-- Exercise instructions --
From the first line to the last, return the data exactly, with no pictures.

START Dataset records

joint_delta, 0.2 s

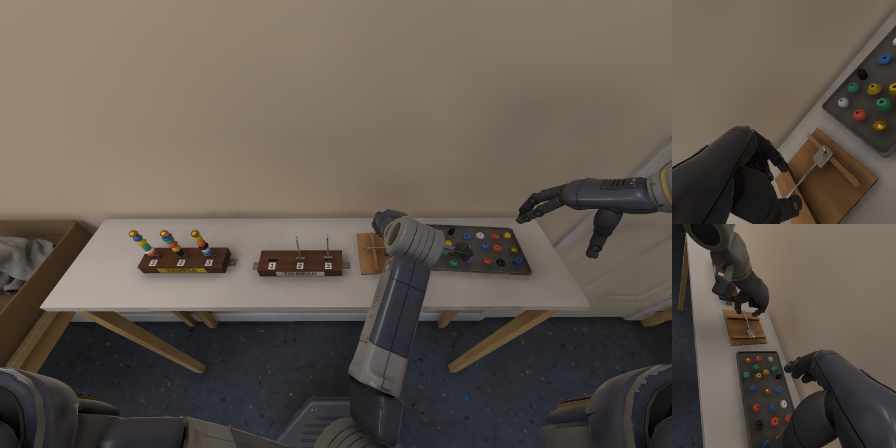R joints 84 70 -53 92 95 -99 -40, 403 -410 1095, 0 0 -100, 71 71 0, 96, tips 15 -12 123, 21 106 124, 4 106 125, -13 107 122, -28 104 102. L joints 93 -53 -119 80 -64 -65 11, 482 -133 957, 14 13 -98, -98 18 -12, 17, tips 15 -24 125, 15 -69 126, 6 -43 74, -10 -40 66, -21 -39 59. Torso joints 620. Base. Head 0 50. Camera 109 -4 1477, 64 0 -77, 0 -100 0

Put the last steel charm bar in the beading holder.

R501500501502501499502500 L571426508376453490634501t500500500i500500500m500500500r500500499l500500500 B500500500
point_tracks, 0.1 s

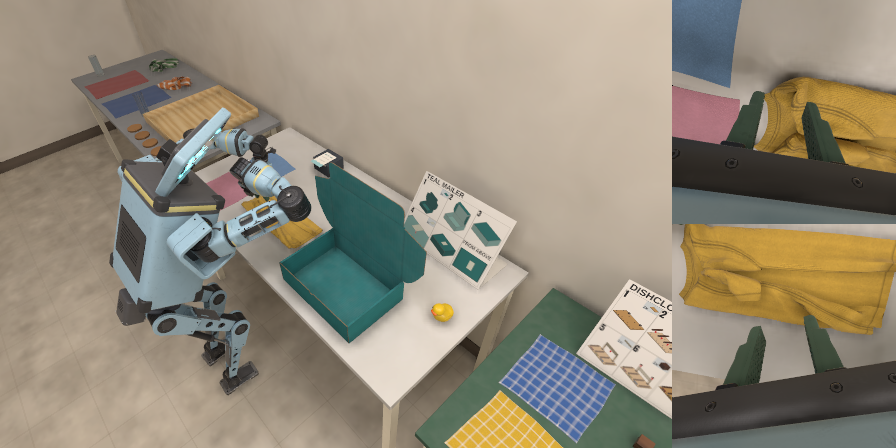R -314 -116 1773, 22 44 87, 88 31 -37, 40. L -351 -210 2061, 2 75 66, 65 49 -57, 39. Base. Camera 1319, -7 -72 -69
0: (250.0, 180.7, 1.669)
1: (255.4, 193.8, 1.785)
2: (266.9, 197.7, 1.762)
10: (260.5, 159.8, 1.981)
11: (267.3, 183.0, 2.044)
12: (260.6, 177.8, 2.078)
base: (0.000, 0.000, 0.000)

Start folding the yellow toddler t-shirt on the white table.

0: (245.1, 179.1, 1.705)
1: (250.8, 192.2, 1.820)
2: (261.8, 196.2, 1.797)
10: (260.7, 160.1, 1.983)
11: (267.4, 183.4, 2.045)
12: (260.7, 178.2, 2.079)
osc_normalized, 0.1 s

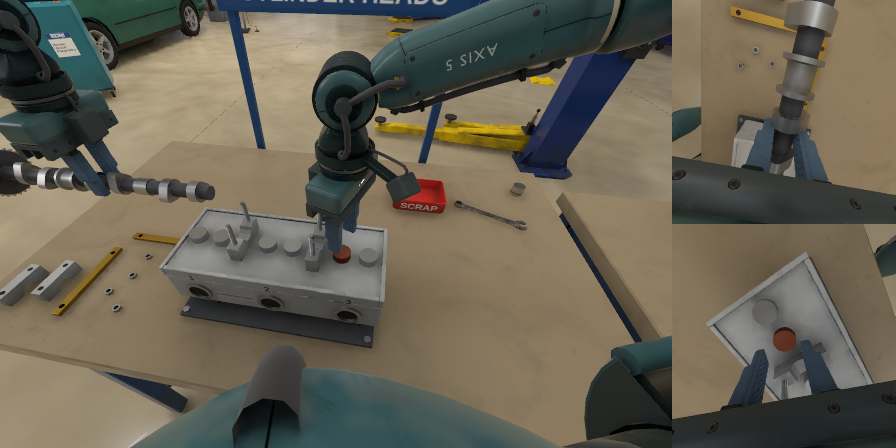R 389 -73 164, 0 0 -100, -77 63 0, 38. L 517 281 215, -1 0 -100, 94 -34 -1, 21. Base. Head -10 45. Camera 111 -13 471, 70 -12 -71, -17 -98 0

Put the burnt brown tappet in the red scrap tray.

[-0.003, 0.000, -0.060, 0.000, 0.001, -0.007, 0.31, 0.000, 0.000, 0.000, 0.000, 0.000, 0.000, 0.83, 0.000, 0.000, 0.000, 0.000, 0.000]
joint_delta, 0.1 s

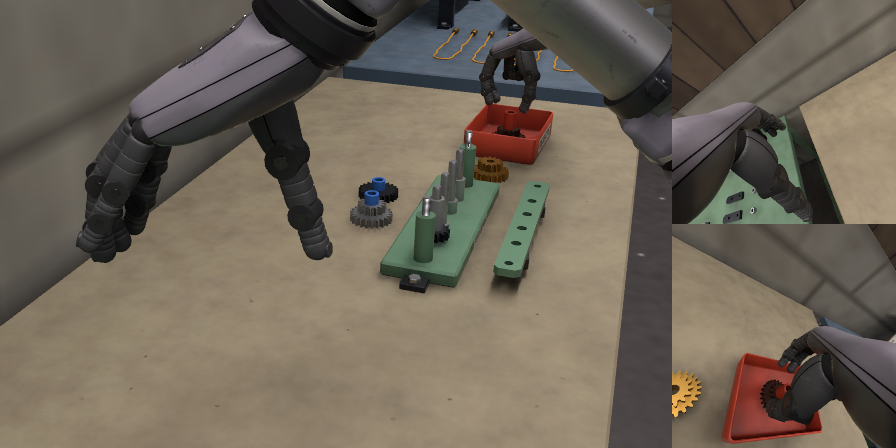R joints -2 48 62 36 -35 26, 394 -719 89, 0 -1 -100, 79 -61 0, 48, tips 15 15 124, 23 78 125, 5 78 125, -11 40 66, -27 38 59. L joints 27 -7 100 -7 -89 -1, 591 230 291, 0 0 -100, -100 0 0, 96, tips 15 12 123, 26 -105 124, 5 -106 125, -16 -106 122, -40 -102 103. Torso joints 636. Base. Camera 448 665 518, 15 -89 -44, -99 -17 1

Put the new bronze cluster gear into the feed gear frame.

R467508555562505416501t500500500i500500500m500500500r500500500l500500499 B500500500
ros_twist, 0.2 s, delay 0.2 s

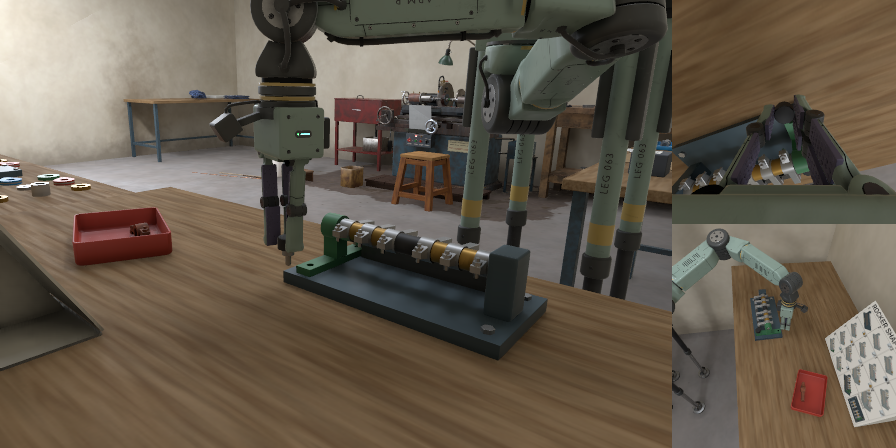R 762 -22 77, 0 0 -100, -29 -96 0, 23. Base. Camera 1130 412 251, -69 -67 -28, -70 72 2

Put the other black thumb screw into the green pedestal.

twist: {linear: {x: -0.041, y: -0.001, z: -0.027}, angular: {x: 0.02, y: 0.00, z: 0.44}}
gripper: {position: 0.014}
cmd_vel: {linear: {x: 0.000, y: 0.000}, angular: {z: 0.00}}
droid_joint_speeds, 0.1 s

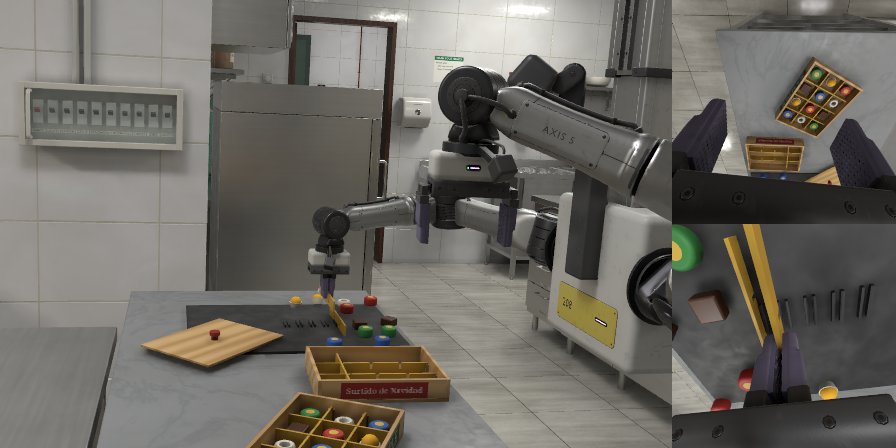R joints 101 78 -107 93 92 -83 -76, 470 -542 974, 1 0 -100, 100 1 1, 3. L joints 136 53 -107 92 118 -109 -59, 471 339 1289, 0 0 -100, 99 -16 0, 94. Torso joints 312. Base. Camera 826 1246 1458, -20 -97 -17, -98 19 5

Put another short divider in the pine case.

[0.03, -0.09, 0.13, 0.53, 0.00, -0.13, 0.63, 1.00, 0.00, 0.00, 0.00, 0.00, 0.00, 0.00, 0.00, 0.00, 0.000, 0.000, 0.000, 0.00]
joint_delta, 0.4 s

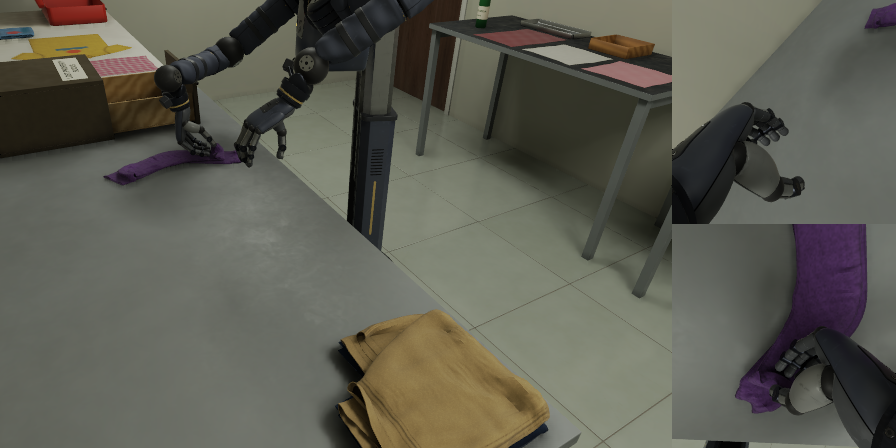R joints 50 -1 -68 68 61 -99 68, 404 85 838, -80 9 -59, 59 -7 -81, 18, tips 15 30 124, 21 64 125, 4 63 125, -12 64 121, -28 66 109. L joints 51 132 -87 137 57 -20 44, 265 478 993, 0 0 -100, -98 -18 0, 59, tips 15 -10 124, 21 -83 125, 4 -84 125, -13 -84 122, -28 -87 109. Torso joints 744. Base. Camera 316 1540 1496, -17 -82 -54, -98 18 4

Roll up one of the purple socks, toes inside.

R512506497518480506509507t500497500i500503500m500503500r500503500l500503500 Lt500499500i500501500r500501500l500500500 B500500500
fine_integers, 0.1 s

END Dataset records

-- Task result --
joint_delta, 0.2 s

R joints 84 70 -53 92 95 -99 -40, 403 -410 1095, 0 0 -100, 71 71 0, 96, tips 15 -12 123, 21 106 124, 4 106 125, -13 107 122, -28 104 102. L joints 93 -53 -119 80 -64 -65 11, 482 -133 957, 14 13 -98, -98 18 -12, 17, tips 15 -24 125, 15 -69 126, 6 -43 74, -10 -40 66, -21 -39 59. Torso joints 620. Base. Head 0 50. Camera 109 -4 1477, 64 0 -77, 0 -100 0

Put the last steel charm bar in the beading holder.

R501500501502501499502500 L571426508376453490634501t500500500i500500500m500500500r500500499l500500500 B500500500
point_tracks, 0.1 s

R -314 -116 1773, 22 44 87, 88 31 -37, 40. L -351 -210 2061, 2 75 66, 65 49 -57, 39. Base. Camera 1319, -7 -72 -69
0: (250.0, 180.7, 1.669)
1: (255.4, 193.8, 1.785)
2: (266.9, 197.7, 1.762)
10: (260.5, 159.8, 1.981)
11: (267.3, 183.0, 2.044)
12: (260.6, 177.8, 2.078)
base: (0.000, 0.000, 0.000)

Start folding the yellow toddler t-shirt on the white table.

0: (245.1, 179.1, 1.705)
1: (250.8, 192.2, 1.820)
2: (261.8, 196.2, 1.797)
10: (260.7, 160.1, 1.983)
11: (267.4, 183.4, 2.045)
12: (260.7, 178.2, 2.079)
osc_normalized, 0.1 s

R 389 -73 164, 0 0 -100, -77 63 0, 38. L 517 281 215, -1 0 -100, 94 -34 -1, 21. Base. Head -10 45. Camera 111 -13 471, 70 -12 -71, -17 -98 0

Put the burnt brown tappet in the red scrap tray.

[-0.003, 0.000, -0.060, 0.000, 0.001, -0.007, 0.31, 0.000, 0.000, 0.000, 0.000, 0.000, 0.000, 0.83, 0.000, 0.000, 0.000, 0.000, 0.000]
joint_delta, 0.1 s

R joints -2 48 62 36 -35 26, 394 -719 89, 0 -1 -100, 79 -61 0, 48, tips 15 15 124, 23 78 125, 5 78 125, -11 40 66, -27 38 59. L joints 27 -7 100 -7 -89 -1, 591 230 291, 0 0 -100, -100 0 0, 96, tips 15 12 123, 26 -105 124, 5 -106 125, -16 -106 122, -40 -102 103. Torso joints 636. Base. Camera 448 665 518, 15 -89 -44, -99 -17 1

Put the new bronze cluster gear into the feed gear frame.

R467508555562505416501t500500500i500500500m500500500r500500500l500500499 B500500500
ros_twist, 0.2 s, delay 0.2 s

R 762 -22 77, 0 0 -100, -29 -96 0, 23. Base. Camera 1130 412 251, -69 -67 -28, -70 72 2

Put the other black thumb screw into the green pedestal.

twist: {linear: {x: -0.041, y: -0.001, z: -0.027}, angular: {x: 0.02, y: 0.00, z: 0.44}}
gripper: {position: 0.014}
cmd_vel: {linear: {x: 0.000, y: 0.000}, angular: {z: 0.00}}
droid_joint_speeds, 0.1 s

R joints 101 78 -107 93 92 -83 -76, 470 -542 974, 1 0 -100, 100 1 1, 3. L joints 136 53 -107 92 118 -109 -59, 471 339 1289, 0 0 -100, 99 -16 0, 94. Torso joints 312. Base. Camera 826 1246 1458, -20 -97 -17, -98 19 5

Put another short divider in the pine case.

[0.03, -0.09, 0.13, 0.53, 0.00, -0.13, 0.63, 1.00, 0.00, 0.00, 0.00, 0.00, 0.00, 0.00, 0.00, 0.00, 0.000, 0.000, 0.000, 0.00]
joint_delta, 0.4 s

R joints 50 -1 -68 68 61 -99 68, 404 85 838, -80 9 -59, 59 -7 -81, 18, tips 15 30 124, 21 64 125, 4 63 125, -12 64 121, -28 66 109. L joints 51 132 -87 137 57 -20 44, 265 478 993, 0 0 -100, -98 -18 0, 59, tips 15 -10 124, 21 -83 125, 4 -84 125, -13 -84 122, -28 -87 109. Torso joints 744. Base. Camera 316 1540 1496, -17 -82 -54, -98 18 4

Roll up one of the purple socks, toes inside.

R512506497518480506509507t500497500i500503500m500503500r500503500l500503500 Lt500499500i500501500r500501500l500500500 B500500500
fine_integers, 0.1 s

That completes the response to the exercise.